Involvement of disulfidptosis in the pathophysiology of autism spectrum disorder

Autism Spectrum Disorder (ASD) is a complex neurodevelopmental disorder, with oxidative stress recognized as a key pathogenic mechanisms. Oxidative stress disrupts intracellular dynamic- thiol/disulfide homeostasis (DTDH), potentially leading to disulfidptosis, a newly identified cell death mechanism. While studies suggest a link between DTDH and ASD, direct evidence implicating disulfidptosis in ASD pathogenesis remains limited. In this study, Mendelian randomization analysis revealed a significant causal association between disulfidptosisrelated sulfhydryl oxidase 1 and 2 and ASD (OR1 = 0.883, OR2 = 0.924, p < 0.05).
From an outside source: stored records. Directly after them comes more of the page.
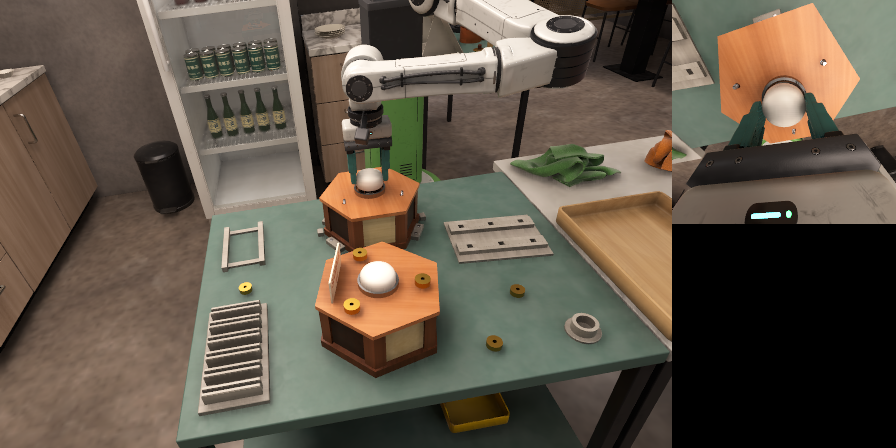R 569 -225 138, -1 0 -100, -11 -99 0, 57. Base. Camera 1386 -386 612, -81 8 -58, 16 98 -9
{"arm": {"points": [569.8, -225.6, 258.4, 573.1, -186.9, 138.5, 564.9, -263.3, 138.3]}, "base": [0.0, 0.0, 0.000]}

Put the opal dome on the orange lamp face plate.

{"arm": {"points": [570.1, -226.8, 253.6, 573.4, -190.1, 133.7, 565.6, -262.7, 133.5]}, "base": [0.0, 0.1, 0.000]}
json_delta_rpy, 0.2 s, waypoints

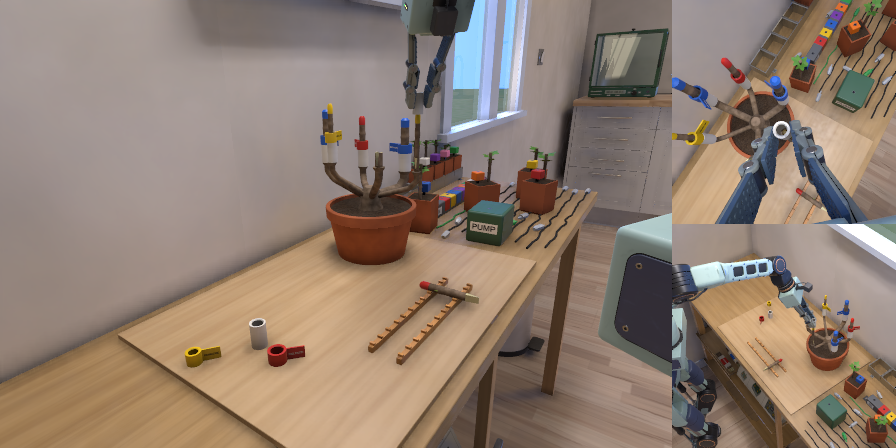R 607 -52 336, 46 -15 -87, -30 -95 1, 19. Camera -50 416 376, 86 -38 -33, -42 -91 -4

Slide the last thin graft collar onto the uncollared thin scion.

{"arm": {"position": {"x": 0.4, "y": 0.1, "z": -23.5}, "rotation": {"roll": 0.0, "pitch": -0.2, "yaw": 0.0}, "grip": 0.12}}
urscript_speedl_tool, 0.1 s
A positive correlation between protein disulfide-isomerase and cognitive performance (OR = 1.021, p <0.01) further supported the role of disulfidptosis in ASD. Seven disulfidptosis-related genes (TIMP1, STAT3, VWA1, ADA, IL5, PF4, and TXNDC12) were identified and linked to immune cell alterations. A TF-miRNA-mRNA regulatory network and a predictive model (AUC = 0.759) were constructed and external validation datasets (AUC = 0.811). Immune infiltration analysis demonstrated altered expression of naive B cells and three other types of immune cells in ASD children. Animal experiments further validated the differential expression of key genes, highlighting their relevance to ASD pathogenesis. Animal experiments found that BTBR mice exhibit glucose starvation and NADPH depletion, with the specific indicator Slc7a11 being highly expressed. Silencing Slc7a11 can improve core ASD impairments in BTBR mice. Conclusion: This study establishes the first mechanistic link between disulfidptosis and ASD, identifies seven key genes and their regulatory network, and develops a predictive model with clinical utility. Animal experiments further confirmed the strong association between disulfidpotosis and ASD phenotypes. These findings offer novel therapeutic targets for modulating oxidative stress in ASD.